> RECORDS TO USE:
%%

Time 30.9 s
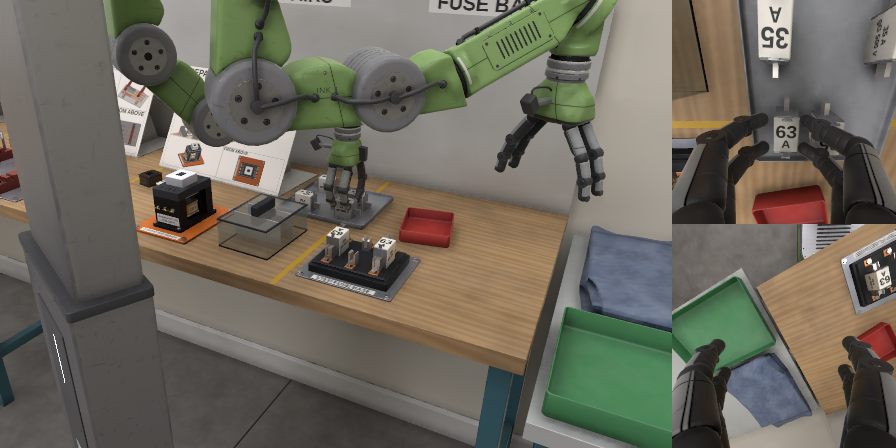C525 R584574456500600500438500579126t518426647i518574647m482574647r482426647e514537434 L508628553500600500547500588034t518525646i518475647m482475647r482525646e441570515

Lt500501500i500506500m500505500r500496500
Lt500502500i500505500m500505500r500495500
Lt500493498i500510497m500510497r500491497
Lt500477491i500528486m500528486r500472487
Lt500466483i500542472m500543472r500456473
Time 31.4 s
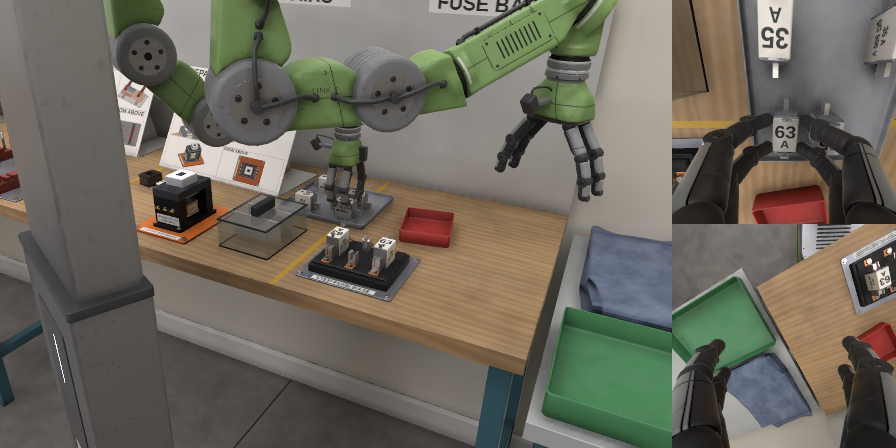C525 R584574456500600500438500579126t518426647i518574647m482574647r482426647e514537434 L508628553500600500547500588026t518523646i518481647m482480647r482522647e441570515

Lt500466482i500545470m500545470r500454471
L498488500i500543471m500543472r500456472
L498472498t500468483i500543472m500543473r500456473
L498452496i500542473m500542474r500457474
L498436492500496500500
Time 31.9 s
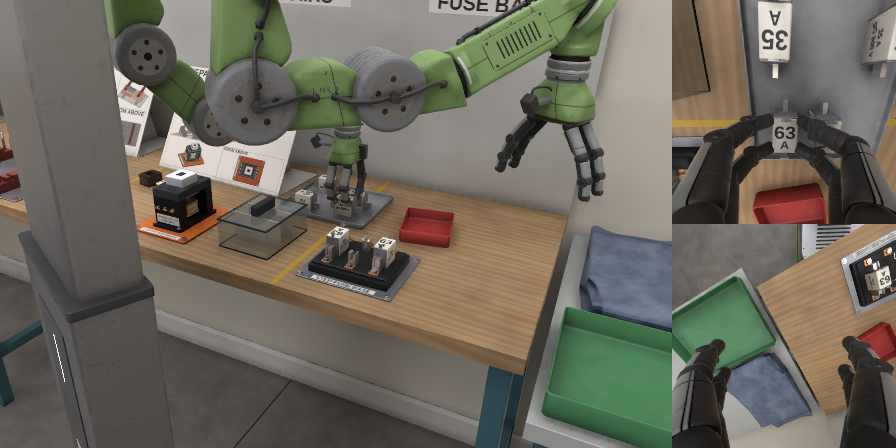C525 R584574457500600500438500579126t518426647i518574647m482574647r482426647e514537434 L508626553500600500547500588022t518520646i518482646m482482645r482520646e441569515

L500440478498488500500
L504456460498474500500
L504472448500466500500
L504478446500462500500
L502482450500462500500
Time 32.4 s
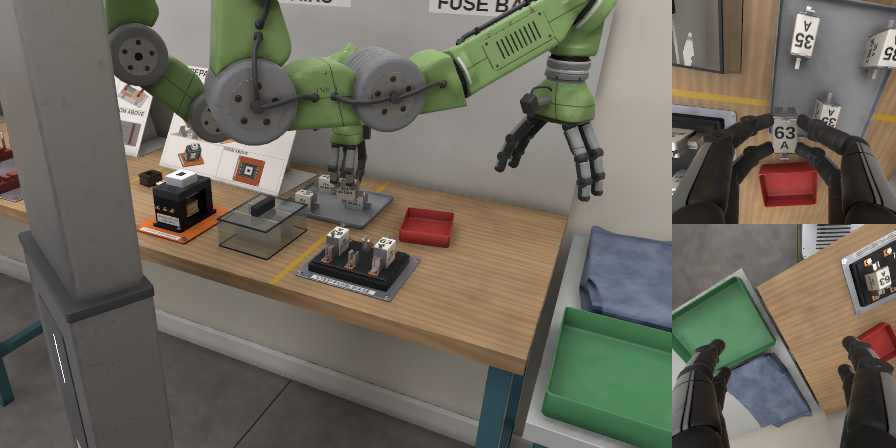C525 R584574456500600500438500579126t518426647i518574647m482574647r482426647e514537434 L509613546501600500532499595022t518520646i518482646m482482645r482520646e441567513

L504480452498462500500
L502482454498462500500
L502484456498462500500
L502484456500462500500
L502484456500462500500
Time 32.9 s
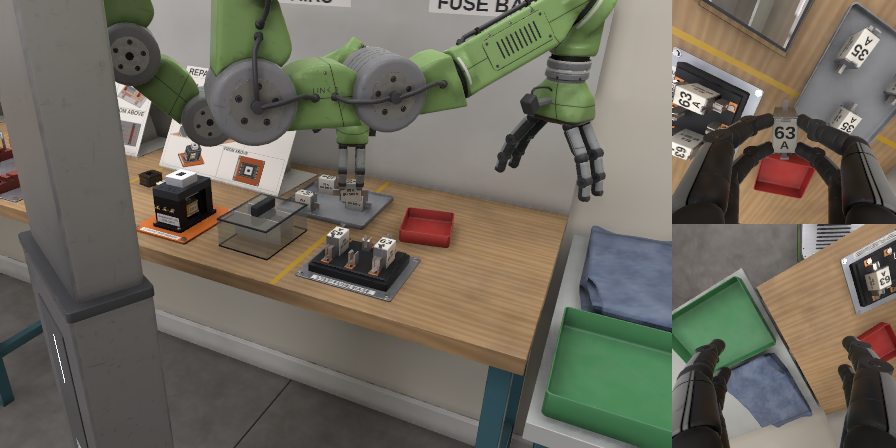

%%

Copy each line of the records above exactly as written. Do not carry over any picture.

Time 30.9 s
C525 R584574456500600500438500579126t518426647i518574647m482574647r482426647e514537434 L508628553500600500547500588034t518525646i518475647m482475647r482525646e441570515

Lt500501500i500506500m500505500r500496500
Lt500502500i500505500m500505500r500495500
Lt500493498i500510497m500510497r500491497
Lt500477491i500528486m500528486r500472487
Lt500466483i500542472m500543472r500456473
Time 31.4 s
C525 R584574456500600500438500579126t518426647i518574647m482574647r482426647e514537434 L508628553500600500547500588026t518523646i518481647m482480647r482522647e441570515

Lt500466482i500545470m500545470r500454471
L498488500i500543471m500543472r500456472
L498472498t500468483i500543472m500543473r500456473
L498452496i500542473m500542474r500457474
L498436492500496500500
Time 31.9 s
C525 R584574457500600500438500579126t518426647i518574647m482574647r482426647e514537434 L508626553500600500547500588022t518520646i518482646m482482645r482520646e441569515

L500440478498488500500
L504456460498474500500
L504472448500466500500
L504478446500462500500
L502482450500462500500
Time 32.4 s
C525 R584574456500600500438500579126t518426647i518574647m482574647r482426647e514537434 L509613546501600500532499595022t518520646i518482646m482482645r482520646e441567513

L504480452498462500500
L502482454498462500500
L502484456498462500500
L502484456500462500500
L502484456500462500500
Time 32.9 s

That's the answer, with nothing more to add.